Um pastor da Igreja Universal do Reino de Deus receberá da entidade uma indenização por danos morais no valor de R$ 50 mil, por ter sido obrigado a fazer vasectomia e pelo transporte de valores dos dízimos.
A decisão é do juiz Marcos Vinícius Barroso, na 12ª Vara do Trabalho de Belo Horizonte.
Interferência na Vida Pessoal
O pastor alegou, na Justiça do Trabalho, que passou por abalo psíquico e emocional, em razão de ter sofrido interferência da entidade na sua vida pessoal.
Para tanto, contou que foi obrigado a fazer o procedimento de vasectomia e a transportar frequentemente elevadas quantias de dinheiro em seu carro particular.
De acordo com exame médico anexado aos autos, restou comprovado que o reclamante realizou o procedimento médico.
Outrossim, prova testemunhal confirmou a versão do pastor sobre o transporte de valores. Segundo testemunha, ao final de cada dia, o pastor da igreja levava o valor arrecadado para a matriz.
Em seu depoimento pessoal, o pastor explicou que, segundo a igreja, todo pastor solteiro, antes do casamento, deve ser vasectomizado.
No caso dele, o procedimento médico foi realizado, em 2003, por um profissional do Rio Grande do Sul, em sala alugada em Belo Horizonte junto com mais 30 pastores.
Antes desse sistema de imposição, ele contou que muitos pastores tinham filhos.
Ação Civil Pública
Não obstante, uma ação civil pública ajuizada na 43ª Vara do Trabalho do Rio de Janeiro/RJ também serviu como prova contra a entidade.
Referida demanda judicial teve como objetivo condenar a igreja a obrigações de abster-se imediatamente de exigir exames de vasectomia “a pastores, ministros, empregados ou obreiros que estejam sob a sua dependência jurídica ou hierárquica, conforme os ditames da Constituição da República Federativa do Brasil de 1988, Lei nº 9.029/95 e Convenção Internacional da OIT n° 111”.
Diante dos fatos, o juiz Marcos Vinícius Barroso entendeu que a igreja praticou conduta indevida em relação aos seus colaboradores.
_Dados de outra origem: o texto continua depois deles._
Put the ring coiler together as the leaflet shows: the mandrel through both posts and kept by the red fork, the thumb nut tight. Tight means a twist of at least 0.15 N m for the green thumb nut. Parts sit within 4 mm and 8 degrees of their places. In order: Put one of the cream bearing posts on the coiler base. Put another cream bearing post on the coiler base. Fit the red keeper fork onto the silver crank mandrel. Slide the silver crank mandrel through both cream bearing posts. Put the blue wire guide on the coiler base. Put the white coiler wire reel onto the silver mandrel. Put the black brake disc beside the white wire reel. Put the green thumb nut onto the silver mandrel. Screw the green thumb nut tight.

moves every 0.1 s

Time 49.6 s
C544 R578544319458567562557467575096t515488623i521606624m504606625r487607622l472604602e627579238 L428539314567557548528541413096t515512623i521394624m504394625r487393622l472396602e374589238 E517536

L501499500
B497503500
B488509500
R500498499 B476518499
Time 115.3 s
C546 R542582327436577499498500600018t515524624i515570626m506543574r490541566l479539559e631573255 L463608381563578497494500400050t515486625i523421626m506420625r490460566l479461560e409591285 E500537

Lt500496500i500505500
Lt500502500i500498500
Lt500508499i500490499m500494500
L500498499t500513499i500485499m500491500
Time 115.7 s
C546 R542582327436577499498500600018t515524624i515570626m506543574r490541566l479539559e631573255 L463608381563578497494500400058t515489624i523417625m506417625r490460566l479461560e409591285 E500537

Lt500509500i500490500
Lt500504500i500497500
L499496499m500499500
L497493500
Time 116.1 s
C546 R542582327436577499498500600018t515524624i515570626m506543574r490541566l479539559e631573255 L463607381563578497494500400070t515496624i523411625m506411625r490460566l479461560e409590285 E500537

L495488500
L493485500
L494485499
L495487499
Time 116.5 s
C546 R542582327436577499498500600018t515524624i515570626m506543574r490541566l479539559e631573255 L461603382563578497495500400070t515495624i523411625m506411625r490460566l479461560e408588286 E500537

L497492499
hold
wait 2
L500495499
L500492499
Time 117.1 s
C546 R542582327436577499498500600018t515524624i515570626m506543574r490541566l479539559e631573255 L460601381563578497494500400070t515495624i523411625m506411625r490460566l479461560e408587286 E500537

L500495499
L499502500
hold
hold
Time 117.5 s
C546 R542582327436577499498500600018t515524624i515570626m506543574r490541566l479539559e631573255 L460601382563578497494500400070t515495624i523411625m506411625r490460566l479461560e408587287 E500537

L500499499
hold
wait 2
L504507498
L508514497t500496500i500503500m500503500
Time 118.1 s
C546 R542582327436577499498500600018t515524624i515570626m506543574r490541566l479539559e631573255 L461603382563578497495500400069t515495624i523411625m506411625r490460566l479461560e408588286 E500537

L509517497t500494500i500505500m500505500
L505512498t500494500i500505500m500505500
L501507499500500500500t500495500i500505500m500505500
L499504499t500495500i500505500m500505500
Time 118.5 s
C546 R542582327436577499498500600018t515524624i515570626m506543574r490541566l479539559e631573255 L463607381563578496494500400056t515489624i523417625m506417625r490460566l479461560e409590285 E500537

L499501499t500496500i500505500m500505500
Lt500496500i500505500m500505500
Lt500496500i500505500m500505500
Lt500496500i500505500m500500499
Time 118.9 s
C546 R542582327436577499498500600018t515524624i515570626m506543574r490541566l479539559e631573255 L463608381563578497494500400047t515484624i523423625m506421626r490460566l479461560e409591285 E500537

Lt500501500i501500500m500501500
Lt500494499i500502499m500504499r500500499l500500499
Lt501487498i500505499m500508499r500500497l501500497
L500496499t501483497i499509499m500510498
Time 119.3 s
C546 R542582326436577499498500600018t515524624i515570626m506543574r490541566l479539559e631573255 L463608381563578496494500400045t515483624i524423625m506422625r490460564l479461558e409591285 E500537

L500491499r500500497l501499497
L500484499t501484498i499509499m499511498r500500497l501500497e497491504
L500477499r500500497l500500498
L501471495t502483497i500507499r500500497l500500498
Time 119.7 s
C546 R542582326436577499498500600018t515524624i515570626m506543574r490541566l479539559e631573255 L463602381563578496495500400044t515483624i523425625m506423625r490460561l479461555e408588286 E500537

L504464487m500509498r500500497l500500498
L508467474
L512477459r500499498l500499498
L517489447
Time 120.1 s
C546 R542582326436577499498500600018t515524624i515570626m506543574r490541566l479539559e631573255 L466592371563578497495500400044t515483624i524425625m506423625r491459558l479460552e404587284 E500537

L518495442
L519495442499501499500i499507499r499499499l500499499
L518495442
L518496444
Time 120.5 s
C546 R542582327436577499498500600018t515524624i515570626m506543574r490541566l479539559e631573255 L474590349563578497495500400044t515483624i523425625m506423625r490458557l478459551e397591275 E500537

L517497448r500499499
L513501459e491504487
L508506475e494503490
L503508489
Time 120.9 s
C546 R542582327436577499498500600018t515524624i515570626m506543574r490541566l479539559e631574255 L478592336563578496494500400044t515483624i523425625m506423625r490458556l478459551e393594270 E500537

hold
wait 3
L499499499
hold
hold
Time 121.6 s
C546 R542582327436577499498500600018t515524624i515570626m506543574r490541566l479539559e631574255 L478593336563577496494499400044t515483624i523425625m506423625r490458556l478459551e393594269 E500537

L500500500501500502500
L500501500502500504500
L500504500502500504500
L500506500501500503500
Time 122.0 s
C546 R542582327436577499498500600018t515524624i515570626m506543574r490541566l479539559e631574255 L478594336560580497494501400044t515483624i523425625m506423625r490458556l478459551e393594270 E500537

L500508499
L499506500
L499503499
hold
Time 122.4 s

Ao fundamentar sua decisão, o magistrado argumentou:
“Aquele que exerce um direito, mas excede os fins sociais ou a boa-fé contratual, comete excessos, e fica responsável pela indenização. No caso, o excesso foi a interferência da reclamada na vida pessoal do reclamante, que foi obrigado a fazer o procedimento de vasectomia e ainda transportar quantias de dinheiro em seu carro particular”.
Conforme entendimento do julgador, vivenciar essa situação causou no reclamante danos de caráter moral, como diminuição da estima, indignação pelo que viveu, perturbação da paz interior e sentimento de injustiça:
“Essa lesão sofrida pelo reclamante foi injusta, para a qual ele não concorreu, e a conduta da reclamada foi a causa da lesão moral, que, por força dos artigos 186 e 927 do Código Civil, merece reparação”, concluiu.
Indenização por Danos Morais
Dessa forma, considerando o objetivo reparador e educativo das indenizações por danos morais, o porte da reclamada e a situação vivenciada pelo reclamante, o juiz arbitrou em R$ 50 mil o valor a ser pago.
Inconformada, a igreja apresentou recurso, requerendo a extinção do processo com resolução de mérito.
Nesta oportunidade, a entidade alegou que o direito de reivindicar a indenização estava prescrito, tendo em vista que o autor relatou a realização da vasectomia em 2003.
No entanto, ao examinar o caso, julgadores da Primeira Turma do TRT-MG entenderam que, nesta situação, não vale o decurso do prazo prescricional, haja vista o estado de sujeição a que se submeteu o reclamante. Neste sentido:
“O dano que sofreu o autor ao realizar a vasectomia é um dano de personalidade, sendo imprescritível como a doutrina e a jurisprudência nos ensinam”, ressaltou a desembargadora Maria Cecília Alves Pinto, relatora no processo.
Com efeito, para a desembargadora, quando há alegação de submissão do trabalhador a estado de sujeição, como ocorre nas hipóteses de trabalho sujeito a condições análogas à de escravo, não se pode cogitar da incidência da prescrição.
Diante disso, constatada a possibilidade de crime contra a humanidade, a julgadora determinou ainda a expedição de ofício ao Ministério Público Federal e ao Ministério Público do Trabalho, com fundamento no artigo 40, do CPP e artigo 7º, da LACP, para que os órgãos tomem ciência dos fatos.
Por fim, após o julgamento no TRT-MG, o processo retornou à vara de origem para o exame de questões decorrentes do reconhecimento de relação de emprego entre as partes.